Mieszkańcy postanowili działać. Ich zdaniem to skutek prac eksploatacyjnych. Do kopalni Jas–Mos wysłali pismo obrazujące zaistniałą sytuację. Znalazła się w nim prośba o umieszczeniu na jednej z posesji sejsmografu.
Nieszkodliwe?
Nie pomylili się także w ocenie przyczyn drgań. Jak przekonuje rzecznik JSW, Katarzyna Jabłońska–Bajer, wstrząsy, które odczuwają ostatnio mieszkańcy ulic Centralnej i Przyległej związane są z rozpoczętą pod koniec października minionego roku eksploatacją ściany w pokładzie kopalni Jas–Mos. – Wywołują je pękania grubych warstw piaskowców zalegających w warstwach stropowych pokładu.

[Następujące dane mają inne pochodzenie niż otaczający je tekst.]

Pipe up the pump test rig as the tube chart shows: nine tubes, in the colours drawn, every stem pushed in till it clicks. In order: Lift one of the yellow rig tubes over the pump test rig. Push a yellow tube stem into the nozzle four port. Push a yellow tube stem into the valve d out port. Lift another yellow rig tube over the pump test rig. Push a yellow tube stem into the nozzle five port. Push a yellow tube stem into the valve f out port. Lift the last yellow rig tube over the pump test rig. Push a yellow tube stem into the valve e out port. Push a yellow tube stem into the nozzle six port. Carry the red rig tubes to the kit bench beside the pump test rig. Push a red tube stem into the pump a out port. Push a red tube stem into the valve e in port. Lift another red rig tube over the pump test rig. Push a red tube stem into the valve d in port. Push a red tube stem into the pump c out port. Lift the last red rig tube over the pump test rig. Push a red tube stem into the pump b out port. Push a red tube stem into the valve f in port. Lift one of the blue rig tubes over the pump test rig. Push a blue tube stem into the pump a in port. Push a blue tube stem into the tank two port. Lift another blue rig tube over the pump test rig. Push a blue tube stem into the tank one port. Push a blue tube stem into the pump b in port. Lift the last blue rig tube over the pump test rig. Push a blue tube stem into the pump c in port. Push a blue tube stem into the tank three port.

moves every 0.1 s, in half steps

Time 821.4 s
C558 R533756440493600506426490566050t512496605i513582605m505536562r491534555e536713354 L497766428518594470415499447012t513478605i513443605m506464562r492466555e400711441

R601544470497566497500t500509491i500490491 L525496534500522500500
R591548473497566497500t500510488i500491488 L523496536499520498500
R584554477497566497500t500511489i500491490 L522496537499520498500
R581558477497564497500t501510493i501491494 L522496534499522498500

To naturalny skutek prowadzonej eksploatacji – mówi rzecznik. Zdaniem kopalni drgania wywołane wstrząsami są praktycznie nieszkodliwe dla obiektów budowlanych, ale odczuwalne przez większość osób wewnątrz budynków. Co więcej, prace podziemne mają przesuwać się w kierunku południowo–wschodnim, a co za tym idzie, wstrząsy na terenie sołectwa będą coraz mniej odczuwalne.
Będzie sejsmograf
Prośba mieszkańców została spełniona. W najbliższych dniach na terenie jednej z posesji znajdzie się sejsmograf. To jeden z czterech, za pomocą których kopalnia przez całą dobę dokonuje pomiaru drgań gruntu. W sprawie ewentualnych szkód budynków, kopalnia zamierza zawierać ugody z mieszkańcami. Jak informuje rzecznik JSW, pierwsze wnioski dotyczące tej sprawy już trafiły do kopalni.